I run a reasonably busy (700,000 page views/day, php/mysql) site that gets steady traffic (normally no spikes). The last two days, around peak usage time, and for about an hour, my site had suddenly gone from being very fast to unresponsive, for about an hour, and then back to being super fast.
The CPU load jumps dramatically at 2:10AM :
12:00:01 AM runq-sz plist-sz ldavg-1 ldavg-5 ldavg-15
12:10:01 AM 1 270 2.54 3.56 4.00
12:20:01 AM 10 270 5.58 5.09 4.61
12:30:01 AM 9 297 10.06 9.63 7.22
12:40:01 AM 7 296 3.42 5.17 6.15
12:50:02 AM 8 291 4.36 4.57 5.43
01:00:02 AM 20 297 9.38 7.57 6.49
01:10:01 AM 6 279 5.83 6.86 6.90
01:20:01 AM 11 263 5.77 5.43 5.98
01:30:01 AM 2 291 6.70 5.56 5.66
01:40:01 AM 2 285 3.73 5.09 5.37
01:50:01 AM 6 285 3.84 4.65 5.11
02:00:01 AM 8 283 2.56 3.72 4.45
02:10:01 AM 2 431 14.67 10.88 7.34
02:20:01 AM 1 425 7.10 11.48 9.73
02:30:01 AM 4 453 10.30 12.79 11.23
02:40:01 AM 2 440 14.12 16.13 13.41
Here are my stats :
Hostgator VPS Level 7, 2 x 2GHz CPU, 3.2G RAM, CentOS 5.9, Apache 2.2.19, MySQL
- Mysql did not show any abnormal load during this time
- Apache was showing all workers in "W" state.

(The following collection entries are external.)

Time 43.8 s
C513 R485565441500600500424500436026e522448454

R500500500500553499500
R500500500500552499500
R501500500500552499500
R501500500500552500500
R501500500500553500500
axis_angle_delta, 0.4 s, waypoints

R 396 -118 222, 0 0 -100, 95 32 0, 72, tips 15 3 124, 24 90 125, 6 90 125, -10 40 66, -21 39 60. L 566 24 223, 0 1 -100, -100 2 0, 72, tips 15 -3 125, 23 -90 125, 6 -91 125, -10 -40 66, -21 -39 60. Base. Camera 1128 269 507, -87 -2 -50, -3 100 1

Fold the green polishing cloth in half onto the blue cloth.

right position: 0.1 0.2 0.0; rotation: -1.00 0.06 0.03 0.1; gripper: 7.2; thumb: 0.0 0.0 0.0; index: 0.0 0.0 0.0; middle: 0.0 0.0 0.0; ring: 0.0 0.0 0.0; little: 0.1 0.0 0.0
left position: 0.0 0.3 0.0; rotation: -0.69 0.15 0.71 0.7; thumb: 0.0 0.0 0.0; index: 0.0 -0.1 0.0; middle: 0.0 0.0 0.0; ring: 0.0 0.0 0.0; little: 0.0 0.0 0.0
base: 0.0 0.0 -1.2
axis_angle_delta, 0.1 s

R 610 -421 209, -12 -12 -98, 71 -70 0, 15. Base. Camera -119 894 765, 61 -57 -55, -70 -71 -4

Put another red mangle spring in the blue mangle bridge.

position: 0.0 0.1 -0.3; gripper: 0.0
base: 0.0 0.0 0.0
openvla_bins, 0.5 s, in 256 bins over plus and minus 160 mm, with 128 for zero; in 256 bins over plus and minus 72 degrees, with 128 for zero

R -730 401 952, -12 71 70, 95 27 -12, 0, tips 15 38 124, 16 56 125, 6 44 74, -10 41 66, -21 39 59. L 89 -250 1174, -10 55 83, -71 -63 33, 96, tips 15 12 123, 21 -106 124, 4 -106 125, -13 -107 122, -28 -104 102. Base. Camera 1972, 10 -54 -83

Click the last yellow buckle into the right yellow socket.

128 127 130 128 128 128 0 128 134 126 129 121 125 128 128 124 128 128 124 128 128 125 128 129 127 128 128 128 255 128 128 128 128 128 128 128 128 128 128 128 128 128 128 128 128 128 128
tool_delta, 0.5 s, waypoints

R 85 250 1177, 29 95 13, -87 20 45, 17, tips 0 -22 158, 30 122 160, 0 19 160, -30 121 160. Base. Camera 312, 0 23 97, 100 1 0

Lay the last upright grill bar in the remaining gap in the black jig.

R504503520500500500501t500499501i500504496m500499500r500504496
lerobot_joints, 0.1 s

- Rebooting, restarting mysql, restarting apache all did not resolve the issue
- Nothing abnormal in apache error log (except lots of 503 errors during this time)
I'm really not sure where to start investigating this issue. I'd appreciate any pointers with :
1 - how to fully diagnose this issue now 2 - or what tools to install/ commands to run to capture extra data when it happens again.
thanks in advance.
How to diagnose: - Plot the graphs. Use munin, cacti or other external monitoring system to get to know, what exactly kind of resource has ended. - Use atop or sar to get detailed information about processes activity in timeline. When you servers goes down, check dumps moving backward.
Problem turned out to be a misbehaving cpanel system cron job that was using up all the CPU, in turn causing apache to be unable to serve requests.